InventWood’s Superwood: The Steel-Crushing, Game-Changing Material Hitting Production NOW
This Ain’t Your Grandpa’s Lumber – It’s a Building Material Revolution
Forget everything you know about wood. What if I told you there’s a material 10x stronger than steel by weight, fire-resistant, and gorgeous enough for high-end architecture? This isn’t sci-fi – it’s rolling off production lines THIS SUMMER.
“The cellulose nanocrystal is actually stronger than a carbon fiber. We’re not just making wood stronger – we’re redefining construction materials.”

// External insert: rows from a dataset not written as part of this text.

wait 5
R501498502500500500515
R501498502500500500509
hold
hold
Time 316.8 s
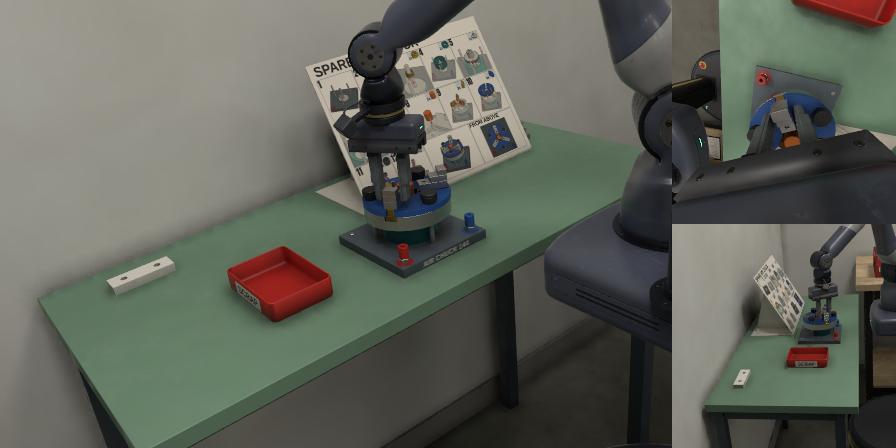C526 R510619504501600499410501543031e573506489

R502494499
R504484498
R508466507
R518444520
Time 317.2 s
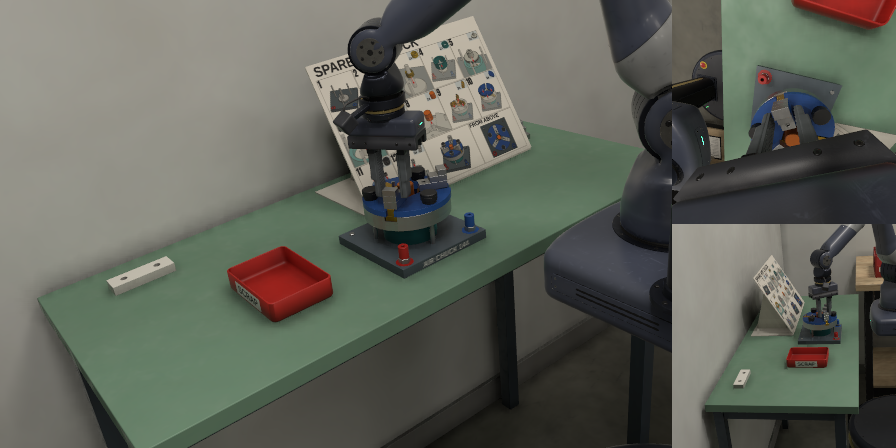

Alex Lau, CEO of InventWood
From Lab Curiosity to Industry Disruptor
Back in 2018, University of Maryland’s Liangbing Hu cracked the code on transforming ordinary timber into a supermaterial. But here’s what most tech stories won’t tell you:
- From 7 days to hours: Initial production took over a week – now it’s faster than baking a pizza
- $15M war chest: Grantham Foundation-led funding to scale production
- First targets: Building facades (with structural beams coming next)

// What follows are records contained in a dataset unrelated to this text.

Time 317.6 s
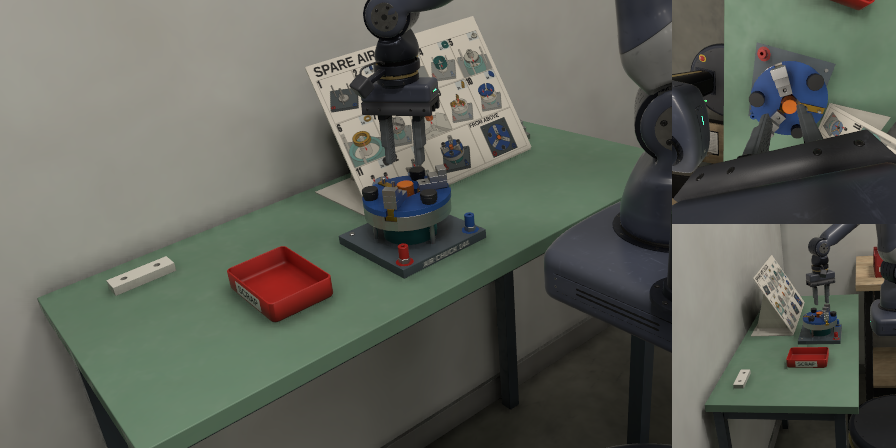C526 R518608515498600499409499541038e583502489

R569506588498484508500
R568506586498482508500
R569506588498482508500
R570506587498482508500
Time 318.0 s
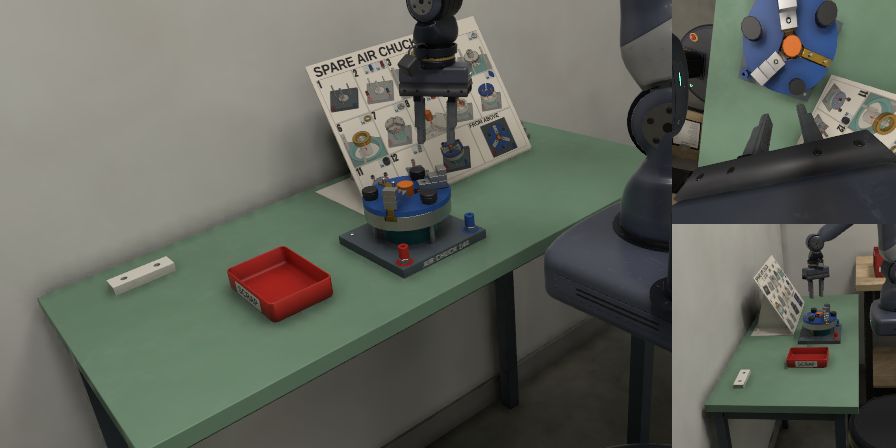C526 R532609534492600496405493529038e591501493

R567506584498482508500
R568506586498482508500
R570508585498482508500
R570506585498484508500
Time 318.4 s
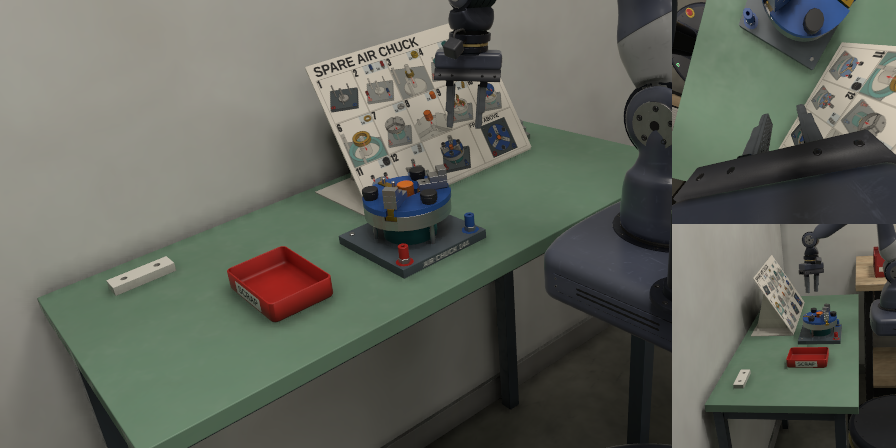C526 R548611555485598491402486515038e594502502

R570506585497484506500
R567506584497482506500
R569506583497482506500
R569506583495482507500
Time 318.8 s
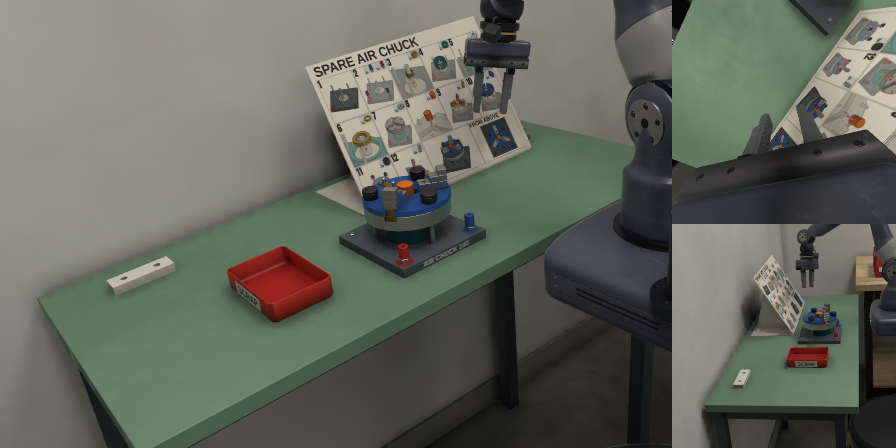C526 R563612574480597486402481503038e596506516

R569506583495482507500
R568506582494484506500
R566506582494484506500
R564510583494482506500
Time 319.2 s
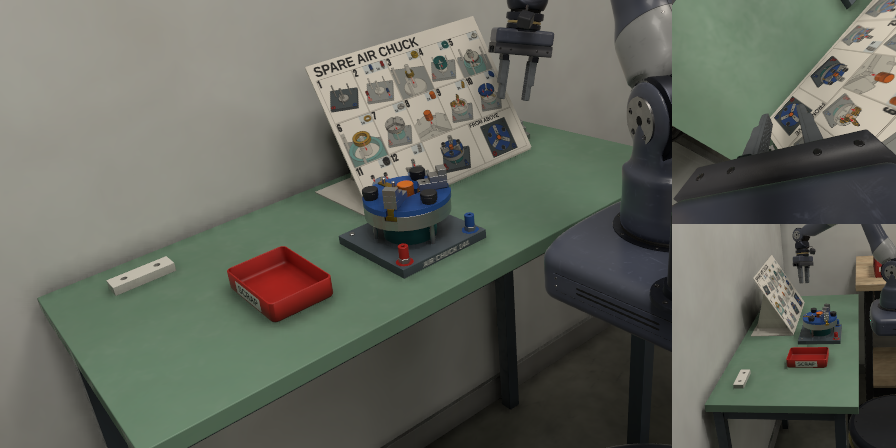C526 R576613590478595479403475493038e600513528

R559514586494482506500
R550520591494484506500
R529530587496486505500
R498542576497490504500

How They Turn Pine into a Titan
The magic happens in three knockout punches:
- Food-grade chemistry: Modifies lignin (nature’s glue) using safe chemicals
- Hydrogen bond boost: Compression creates molecular handshakes that won’t let go
- 4x density = 10x strength: Physics-defying performance gains
Why Contractors Will Be Fighting for This
Check these specs that make steel look weak:
Superwood’s Killer Features:
- 50% stronger tensile strength than steel
- Class A fire rating
- Rot/pest resistant
- Stabilized for outdoor use
- Rich tropical hardwood aesthetics
- 90% less carbon than concrete/steel
The Future is Growing on Trees
InventWood’s roadmap reads like a builder’s wishlist:
- Phase 1 (Now): High-end facades and decking
- Phase 2: Structural beams that don’t need finishing
- Endgame: Replace 90% of carbon-intensive building materials
“Imagine I-beams beautiful enough for showrooms. That’s not future tech – our first production batches prove it’s possible today.”
Alex Lau demonstrating Superwood samples
Bottom line: The construction industry is about to get wood in ways it never imagined. Buildings will be stronger, greener, and more beautiful – and it all starts this summer.